囚牛領著一眾護衛涌入霓裳樓,一時間劍拔弩張,形勢危急。有了囚牛做后盾,翠姨的腰桿也挺直了,她就不信了,馮德壽敢對霓裳樓出手。
馮德壽嘴角微微抽搐,自己哪里有一千兩黃金,琉球宗太摳門了,自己作為歡誼樓供奉,一年供奉錢也才一百兩黃金,自己愿意在琉球宗呆著便是圖在這里可以縱情享樂。
但是,馮、賴二人皆是花錢大手大腳之人,一年到頭這點供奉錢都不夠花,往往還要隨王元上出一兩趟海掙點外快,才能勉強度日。
馮德壽雖是大道無望的修士,但好歹也是飛升境,平常的排場可不能小,宅邸也罷,奴仆也罷,比起琉球宗幾大當家的也不遑多讓。如此窮奢極欲之下,他如何有余錢梳籠寧珂。
再說了,單單馮德壽一人在霓裳樓的欠賬就有五百兩黃金,南雨筱也知趣,并未向自己討錢,如此想來,馮德壽越是覺得自己對琉球宗極為重要,腰板不禁硬了幾分,雙手抱胸,趾高氣揚道:“翠媽媽,我也不是不講理之人,寧珂姑娘國色天香、傾國傾城,想來所有男人都想占為己有,不過你設下底價我也覺得不妥,你瞧瞧若是再過兩年,寧珂姑娘可就老了,越來越掉價了,不如今日就讓大家伙一同拍賣,價高者得,如何?”
徐天然心思活絡,立即拉著徐徐,耳語一番。
徐徐立即蹦蹦跳跳走了。
在場眾人,鴉雀無聲。
琉球宗的規矩,進入琉球宗的修士只要是一品境界以上便要得到紅河谷本宗的批準方可通行。往來夷州的客商所帶扈從大抵都是二品小宗師境以下,他們那里敢與飛升境大修士搶女人。

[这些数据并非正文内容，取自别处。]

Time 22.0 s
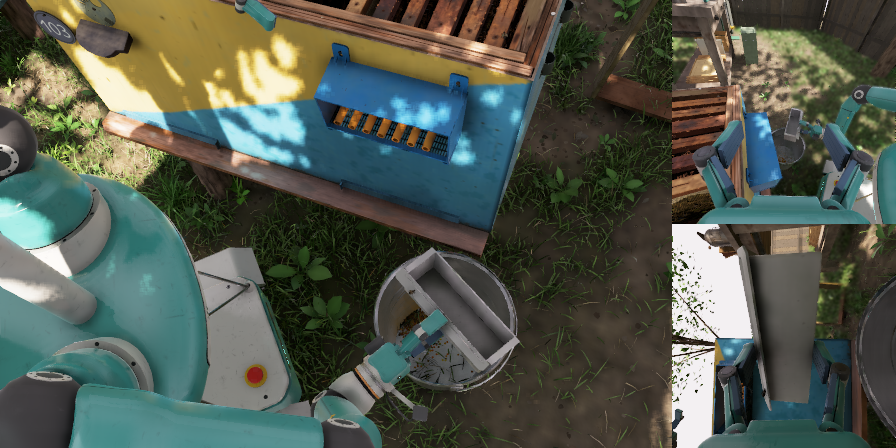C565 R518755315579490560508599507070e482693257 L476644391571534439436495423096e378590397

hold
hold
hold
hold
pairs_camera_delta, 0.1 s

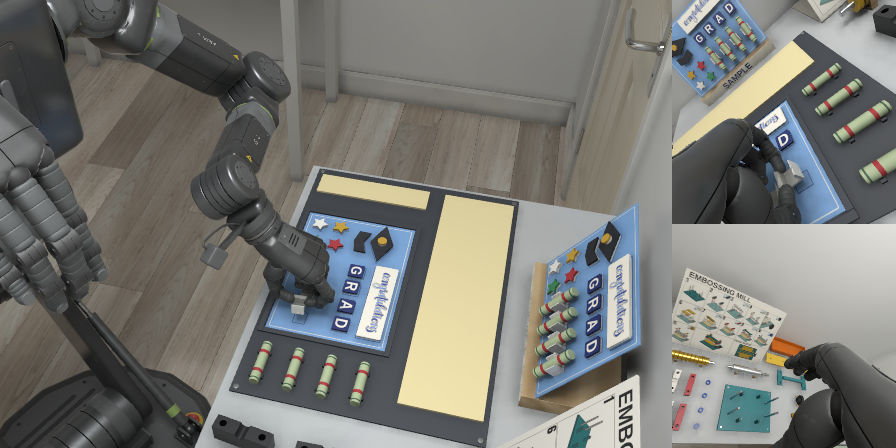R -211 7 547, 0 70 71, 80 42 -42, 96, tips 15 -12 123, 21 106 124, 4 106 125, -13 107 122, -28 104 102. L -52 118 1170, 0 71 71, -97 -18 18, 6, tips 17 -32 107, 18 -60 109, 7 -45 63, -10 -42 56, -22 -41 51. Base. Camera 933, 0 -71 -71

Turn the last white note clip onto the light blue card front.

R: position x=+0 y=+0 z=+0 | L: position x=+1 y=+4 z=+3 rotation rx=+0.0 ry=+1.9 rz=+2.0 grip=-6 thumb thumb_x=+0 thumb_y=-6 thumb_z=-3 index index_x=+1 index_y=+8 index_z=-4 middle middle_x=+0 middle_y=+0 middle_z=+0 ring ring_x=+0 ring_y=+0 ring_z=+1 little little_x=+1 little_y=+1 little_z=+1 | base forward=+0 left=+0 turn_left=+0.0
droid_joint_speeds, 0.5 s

馮德壽恬不知恥道:“我也不作踐寧珂姑娘,我先出價黃金一百兩。”
賴高潔故意解下腰間佩劍,雙手抱胸,佩劍懸在身前,顯然以此威懾眾人。
又是雅雀無聲。
翠姨隱忍不發,先看馮德壽自娛自樂到什么地步,那些個平日里高高在上的客商一時間都沒了膽,連喊個價都不敢。平日里沒少見他們對寧珂垂涎三尺,果然天下男人都是有賊心沒賊膽的慫貨。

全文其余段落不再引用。